I took one trip to the States with a friend of mine, to buy records, look round record fairs and track down a guy in Boston who had owned a record shop since 1962. Apart from that, it was all playing. I went to Australia and New Zealand and went to the States twice, all the usual Scandinavian places. I go to Scandinavia a lot.

The Scandinavians are very keen on the blues.

They are but I have been doing it a lot there and I work with so many good musicians there.

Do you book through the Norsk Blues Union?

They don’t book as a union. I think there are about 80 clubs in Norway. They have really good co-operation, which means that they will try and swing it that if somebody is available, they’ll say, ‘Look, if we take him for Thursday, why don’t you take him for Friday?’ So when we were at the studio Michael, the bass player, told me that we had three nights in a row, just around Oslo, in February, doing a tour with Sven Zetterberg. He’s a singer, guitar player and harmonica player. He’s fantastic!
He came over here and played at the Mean Fiddler (in Harlesden, now closed). It was a jazz festival, A Taste of Swedish Jazz.

Who tours with you? Do you take your band or play solo?
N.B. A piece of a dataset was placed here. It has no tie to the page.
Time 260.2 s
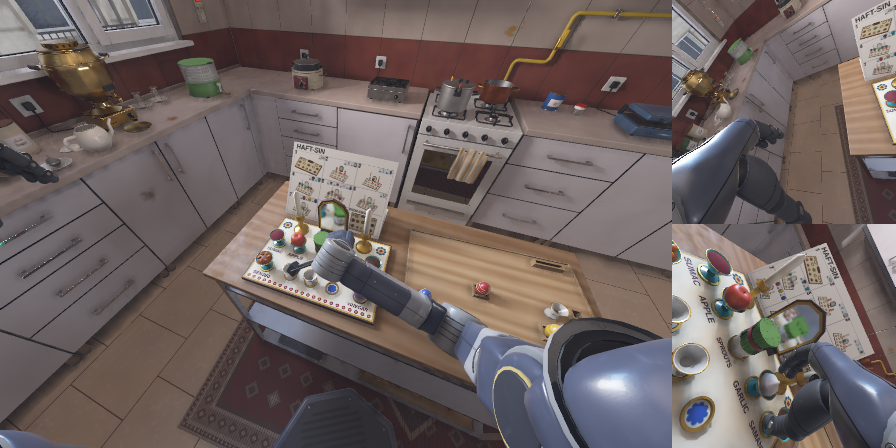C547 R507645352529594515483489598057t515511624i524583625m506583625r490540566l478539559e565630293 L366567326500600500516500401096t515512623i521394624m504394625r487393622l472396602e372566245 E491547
It varies. The Australia I was with Lynwood Slim, the harmonica player from California. The trip to America, I took my drummer Peter with me but we played with Billy Flynn, (piano player) Carl Sunny Leyland and Jimmy Sutton, who is a fantastic bass player from Chicago. It was a really good band.
We played a show in Chicago, at Delilah’s. Lots of people came out. Dick Shurman and Wes Race came out; Wes was the guy who turned Bruce Iglauer (of Alligator Records) on to Hound Dog Taylor He was the legendary guy who phoned Bruce up from a bar and said listen to this and Bruce came over. You know Dick Shurman, the record producer and writer.
Then we went up and did the Green Bay Festival. It was like Colne, Burnley, Cognac, Hemsby, and Rhythm Riot! all rolled into one. It is on Lake Michigan, north of Milwaukee in Wisconsin.
I think we will be going back in the Spring, to do some shows in Chicago, possible with Mud Morganfield. He sent me a message today, saying, ‘Come over here and work with me!’
A musician in Chicago told me, it is not that they pay well but there are so many clubs.
They don’t pay well but, you know, we don’t just do this for money. I think it is fine for the versatile sidemen who can do all kinds of things. But if you are a person who does one thing as well as you can….
In the States, they have lost your kind of blues player. There are a lot of rock-blues players but people don’t play like you any more. They find it really entertaining to hear blues as it used to be done.
Ever since I have been playing, I have had people come up to me and say, ‘I come from Chicago/Detroit/New Orleans/San Francisco, you know we never hear this kind of music there.’ I never used to believe them, until I went there, and I’ve listened to the records these people make. There really aren’t! There are a few people, but you go into the clubs and most of the bands don’t (play it like I do).

The blues has mutated.

It has. Music has to change but it doesn’t mean you have to enjoy every step of that change.
Americans do tell me that British blues is closer to the blues of the fifties and the sixties that it is in America.
People always go, ‘You’ve got that retro sound’, or ‘You’ve got that old sound’ or whatever. Then the people they think of as modern people, are people that have that seventies Freddie King sound. That’s supposed to be modern? If they were modern, they would be doing it with samples and hip-hop. People like Michael Messer maybe.
What people now call modern blues seems to be based on British rock-blues, to me. Because of my background, I never grew up listening to that music. It really doesn’t man anything to me. I got asked by a Finnish magazine, why did I think British blues was so popular around the world. I said, ‘Do you know what, I have absolutely no idea!’ That’s not to say that there aren’t some really good musicians her but it’s that type of music that people call British Blues with a capital B, rather than people who just happen to be born here.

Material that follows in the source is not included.